Using this setting drive 110, the drive 107 with the key 108 can be
inserted into the keyhole 21 of the auxiliary lock 17. Once the key
108 has engaged in the auxiliary lock 17, it can be pivoted into an
open position with the drive 107. This unlocks the auxiliary lock
17. Then the key 108 with the setting drive 110 can be removed from
the keyhole 21, and the activation device 106 can move into a rest
position to the side of the locker 2 to be opened. In order to
allow movement along guide tracks 111 into a rest position even if
doors 18 which are opened during this movement are in the way--as
shown in FIG. 17--a carrier arm 112 of the activation device 106
can be pivoted from a position adjacent to the doors 18 to a
position farther away from them. For this, the carrier arm 112 is
arranged on pivot axes 113 of carriages 114 which can be moved in
the guide tracks 111. To pivot the carrier arm 112 around the pivot
axes 113, a pivot drive 115 is provided, which is coupled to rotate
with one of the two pivot axes 113.
With this central activation device 106 it is now possible to
automate existing locker units 1 with a plurality of lockers 2,
which are secured with two mechanical locks, so that no bank
personnel is needed any longer to accompany the customer when he
opens his locker. Opening of the bank lock can now take place via
the central activation element 106, before the customer enters the
locker area, whereupon he can open the locker with his customer
key. The "bank lock" formed by the auxiliary lock 17 either engages
automatically when the "customer lock," namely the lock 16, is
closed, or it can be locked fully automatically after the customer
has left the vault, using the activation device 106.

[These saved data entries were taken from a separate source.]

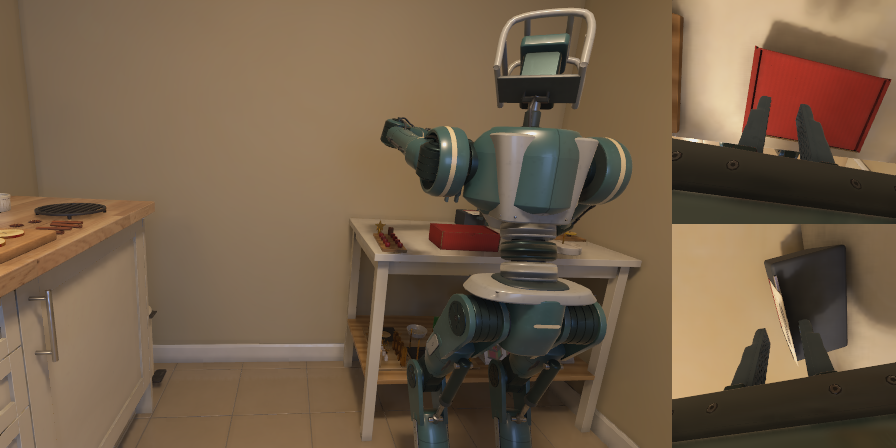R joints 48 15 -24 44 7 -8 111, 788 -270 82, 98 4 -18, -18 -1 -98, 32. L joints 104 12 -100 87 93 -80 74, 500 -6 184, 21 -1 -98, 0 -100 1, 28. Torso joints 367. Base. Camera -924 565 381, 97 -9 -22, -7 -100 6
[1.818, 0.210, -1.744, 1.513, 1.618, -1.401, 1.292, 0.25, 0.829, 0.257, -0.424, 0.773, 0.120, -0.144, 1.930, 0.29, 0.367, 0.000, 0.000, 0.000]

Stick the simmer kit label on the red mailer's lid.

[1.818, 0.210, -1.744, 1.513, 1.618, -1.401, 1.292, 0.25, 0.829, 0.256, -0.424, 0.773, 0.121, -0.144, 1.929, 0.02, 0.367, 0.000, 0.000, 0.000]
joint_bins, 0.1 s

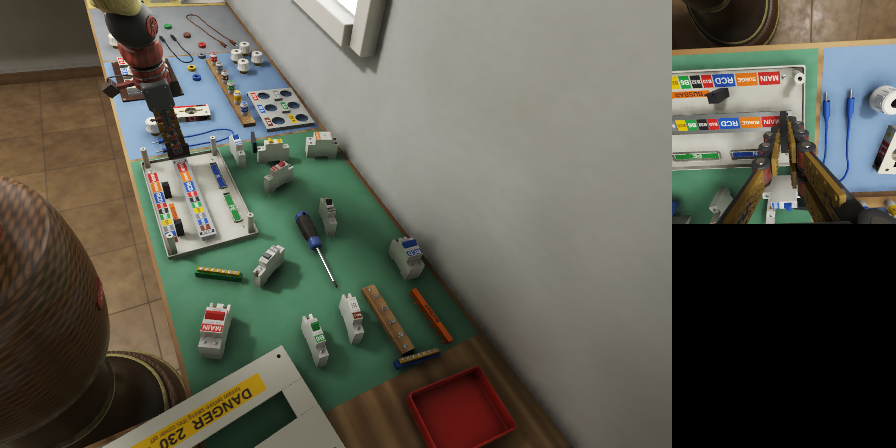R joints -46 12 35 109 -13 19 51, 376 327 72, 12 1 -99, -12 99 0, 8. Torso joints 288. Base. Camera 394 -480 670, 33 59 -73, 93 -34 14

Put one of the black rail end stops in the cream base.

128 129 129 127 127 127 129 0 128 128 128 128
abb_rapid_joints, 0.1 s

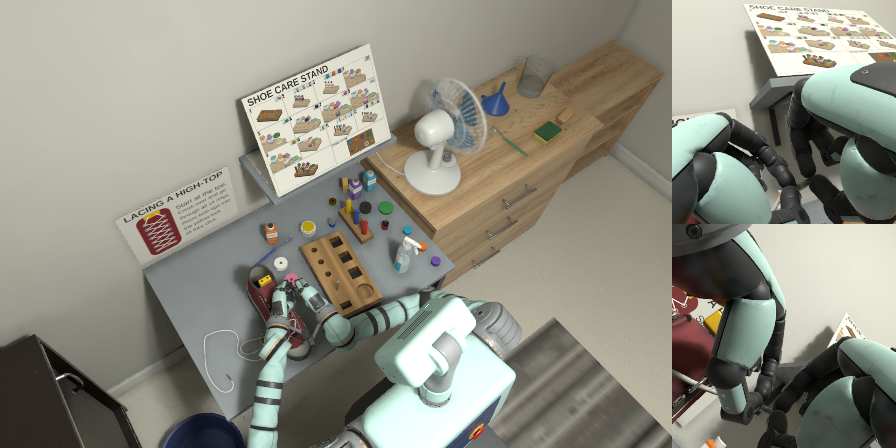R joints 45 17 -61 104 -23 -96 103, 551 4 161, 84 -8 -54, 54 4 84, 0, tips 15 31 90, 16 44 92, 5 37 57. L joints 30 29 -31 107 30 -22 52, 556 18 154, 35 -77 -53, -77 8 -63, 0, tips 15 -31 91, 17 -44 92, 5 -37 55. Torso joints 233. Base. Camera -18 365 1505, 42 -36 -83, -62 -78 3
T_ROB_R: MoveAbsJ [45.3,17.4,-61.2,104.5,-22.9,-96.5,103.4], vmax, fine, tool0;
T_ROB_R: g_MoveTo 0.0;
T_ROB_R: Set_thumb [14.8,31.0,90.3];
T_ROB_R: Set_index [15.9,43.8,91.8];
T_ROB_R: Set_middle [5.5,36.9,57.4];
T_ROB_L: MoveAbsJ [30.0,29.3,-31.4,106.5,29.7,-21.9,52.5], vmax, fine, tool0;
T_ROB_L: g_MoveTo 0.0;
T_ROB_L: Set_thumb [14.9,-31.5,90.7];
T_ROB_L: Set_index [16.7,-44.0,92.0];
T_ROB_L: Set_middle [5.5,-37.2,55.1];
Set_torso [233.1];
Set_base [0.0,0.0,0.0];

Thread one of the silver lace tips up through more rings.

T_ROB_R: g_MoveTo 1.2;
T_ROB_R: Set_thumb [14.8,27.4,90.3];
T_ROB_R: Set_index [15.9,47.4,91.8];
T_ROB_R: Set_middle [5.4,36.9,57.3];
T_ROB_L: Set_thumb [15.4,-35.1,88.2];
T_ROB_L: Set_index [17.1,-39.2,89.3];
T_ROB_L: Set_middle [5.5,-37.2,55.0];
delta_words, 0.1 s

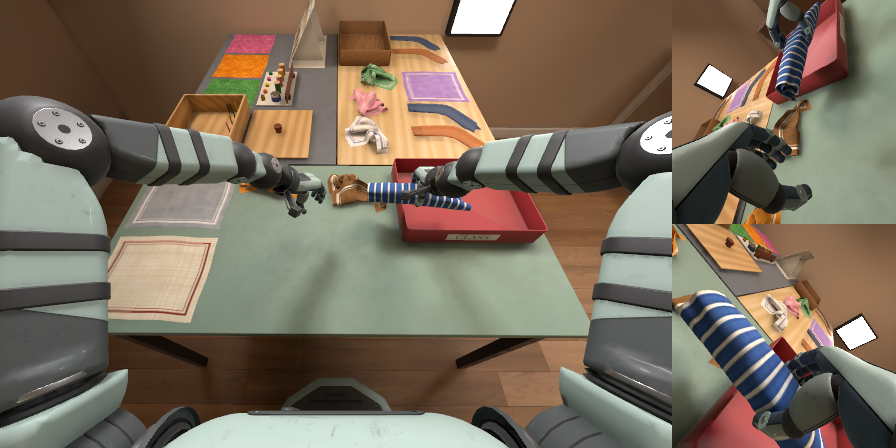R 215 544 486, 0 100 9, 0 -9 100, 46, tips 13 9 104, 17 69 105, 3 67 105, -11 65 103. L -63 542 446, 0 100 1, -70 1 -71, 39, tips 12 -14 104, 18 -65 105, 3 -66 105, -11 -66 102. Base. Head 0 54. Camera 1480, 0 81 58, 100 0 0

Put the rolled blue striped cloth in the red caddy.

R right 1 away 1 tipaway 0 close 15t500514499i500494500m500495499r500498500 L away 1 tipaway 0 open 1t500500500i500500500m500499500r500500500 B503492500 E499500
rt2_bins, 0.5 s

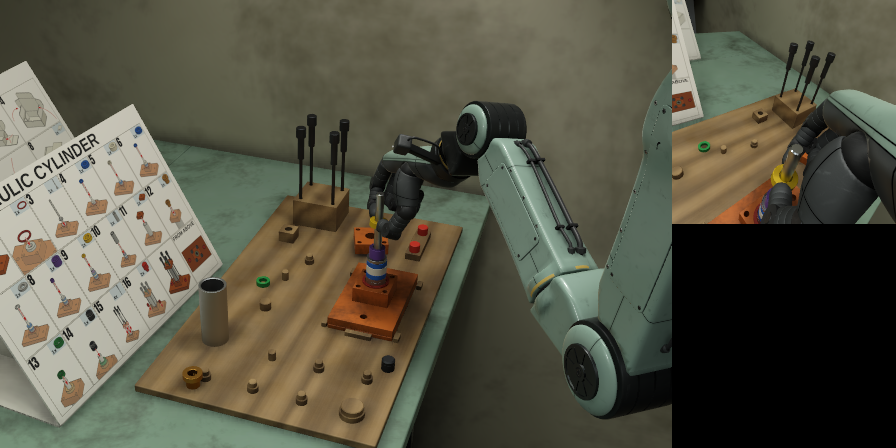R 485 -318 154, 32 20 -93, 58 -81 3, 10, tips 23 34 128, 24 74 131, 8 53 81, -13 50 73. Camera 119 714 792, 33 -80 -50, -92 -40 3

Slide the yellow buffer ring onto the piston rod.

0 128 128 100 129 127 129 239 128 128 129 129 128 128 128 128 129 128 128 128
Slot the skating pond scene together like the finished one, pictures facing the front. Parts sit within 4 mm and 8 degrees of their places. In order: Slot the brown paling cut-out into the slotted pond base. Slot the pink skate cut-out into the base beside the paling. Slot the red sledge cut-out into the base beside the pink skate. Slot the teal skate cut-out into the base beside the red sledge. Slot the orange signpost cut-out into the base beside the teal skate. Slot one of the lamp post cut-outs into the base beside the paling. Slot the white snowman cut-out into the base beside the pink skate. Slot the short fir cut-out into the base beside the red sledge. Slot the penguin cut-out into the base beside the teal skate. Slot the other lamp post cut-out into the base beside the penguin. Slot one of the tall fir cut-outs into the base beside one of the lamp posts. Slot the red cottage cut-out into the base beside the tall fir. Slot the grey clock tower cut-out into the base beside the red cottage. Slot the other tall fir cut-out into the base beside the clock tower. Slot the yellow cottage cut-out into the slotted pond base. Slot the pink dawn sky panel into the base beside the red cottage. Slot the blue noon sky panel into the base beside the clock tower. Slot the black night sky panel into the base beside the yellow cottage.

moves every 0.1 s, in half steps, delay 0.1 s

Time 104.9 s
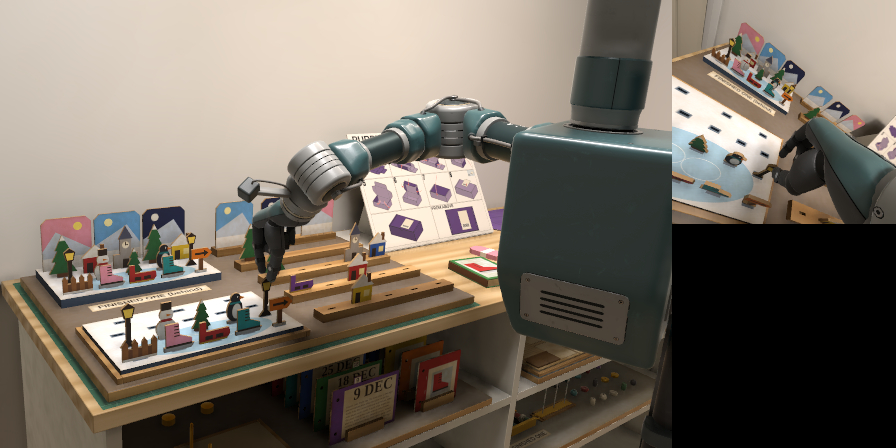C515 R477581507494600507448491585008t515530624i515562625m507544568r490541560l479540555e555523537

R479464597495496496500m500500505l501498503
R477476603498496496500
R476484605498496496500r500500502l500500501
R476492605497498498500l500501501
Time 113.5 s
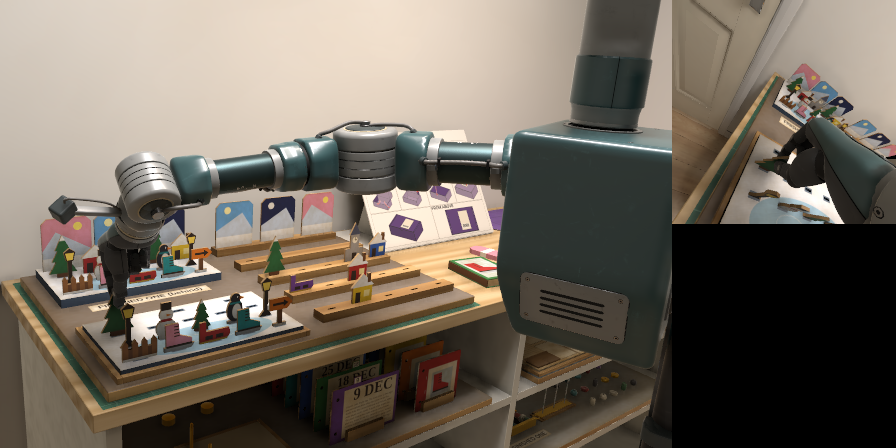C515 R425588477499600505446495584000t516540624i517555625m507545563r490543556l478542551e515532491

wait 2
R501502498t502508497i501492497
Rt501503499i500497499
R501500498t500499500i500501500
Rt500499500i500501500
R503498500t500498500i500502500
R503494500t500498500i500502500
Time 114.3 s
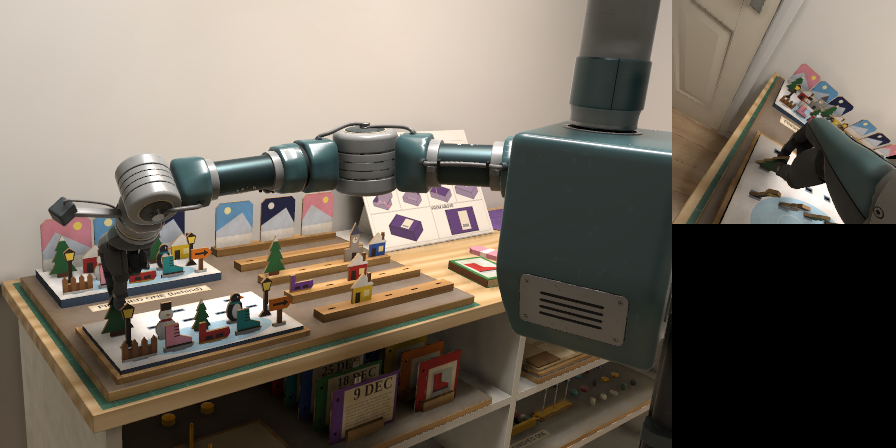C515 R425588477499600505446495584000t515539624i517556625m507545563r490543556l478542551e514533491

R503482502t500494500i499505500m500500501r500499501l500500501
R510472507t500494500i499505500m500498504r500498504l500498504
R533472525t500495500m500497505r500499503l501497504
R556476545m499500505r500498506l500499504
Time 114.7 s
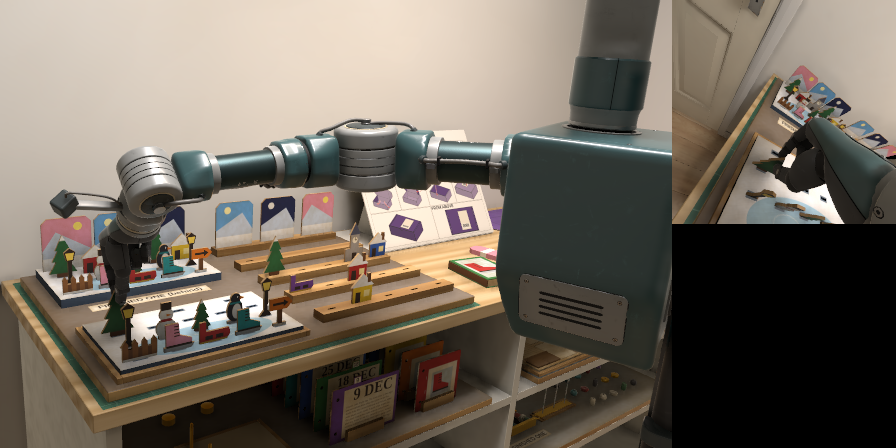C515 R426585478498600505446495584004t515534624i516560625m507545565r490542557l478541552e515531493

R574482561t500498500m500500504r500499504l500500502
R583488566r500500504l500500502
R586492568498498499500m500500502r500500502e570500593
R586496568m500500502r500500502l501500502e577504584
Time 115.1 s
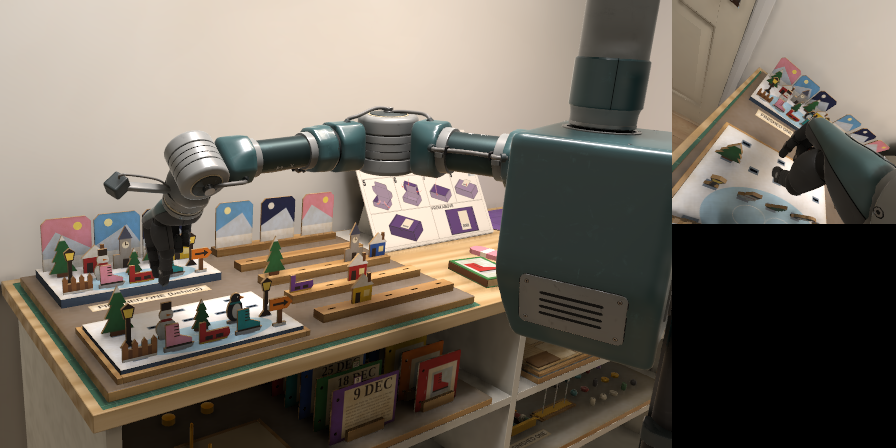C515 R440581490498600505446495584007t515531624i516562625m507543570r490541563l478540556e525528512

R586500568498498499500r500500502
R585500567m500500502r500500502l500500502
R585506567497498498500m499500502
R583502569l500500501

FIG. 19 and 20 show another embodiment of a central activation
device 116 for a plurality of auxiliary locks 17 arranged in doors
18 of lockers 2. This essentially consists of a robot 117 which can
be moved along a guide track 111. For movement along the guide
track 111, the robot is provided with a locomotion drive 118, which
consists, for example, of an electrical motor with a pinion on a
flange, which engages with a rack 119 arranged on the guide track
111. A working head 120 of the robot 117 is adjustable via a height
adjustment drive 121, formed, for example, by a telescoping
cylinder, to the position of the auxiliary lock of the door 18 to
be opened. Positioning of the working head 120 along the guide
track 111 is carried out via the movement drive 118. In the working
head there is a drive 107 for the key 108, which engages with a
keyhole 21 of the auxiliary lock 26. After the working head 120 has
been centered on the keyhole 21 of the auxiliary lock 17, it can be
inserted into the keyhole 21 via a setting drive 110, and then be
rotated in its open position using the drive 107. Once the
auxiliary lock 26 which forms the "bank lock" has been opened, the
key 108 can be retracted from the keyhole 21 by means of the
setting drive 110, and the robot 117 can be brought to its end
position.
Given the design of the robot 117, i.e. its height adjustment drive
121, it is possible to lower the working head 120 into an area
below the locker unit 1 after the auxiliary lock 26 has been locked
or unlocked, so that the head can be moved into a predefined rest
position without the danger of a collision with an open door
18.
It is also possible to arrange the working head 120 on a pivot arm
122, so that the robot 117 can maintain the position it has taken
to open the auxiliary lock 26, and the working head 120 can simply
be pivoted into the position shown with broken lines--as indicated
by an arrow 123--so that access to any door 18 for which the
auxiliary lock 17 was unlocked is free.
FIG. 21 shows a part of a door 18, which is provided with two
keyholes 21 for a mechanical lock 16 and an auxiliary lock 17. In
order to allow centering of the working head 120 or the key 108
with the activation device 106 or 116, markings 124 with reference
to the keyhole 21 are arranged adjacent to the keyhole 21, which
can be scanned with sensors in the working head 120 or on both
sides of the key 108, in order to allow perfect insertion of the
key 108 into the keyhole 21 of the lock.
FIG. 22 and 23 show the possibility of wireless energy transmission
via electrical, magnetic or electromagnetic fields. This principle
is of particular importance for the automation of existing, purely
mechanical locker units, since little intervention in the existing
unit is necessary.
FIG. 22 shows a locker unit 1 in a top view, the lockers 2 are
located along the walls. In the center of the room, antennae 125
are set up; these radiate energy to supply the auxiliary locks 26,
and also emit the signal data necessary to control the locks, and
receive the answering signals from the auxiliary locks. These
antennae are, in turn, connected with the central control unit 11.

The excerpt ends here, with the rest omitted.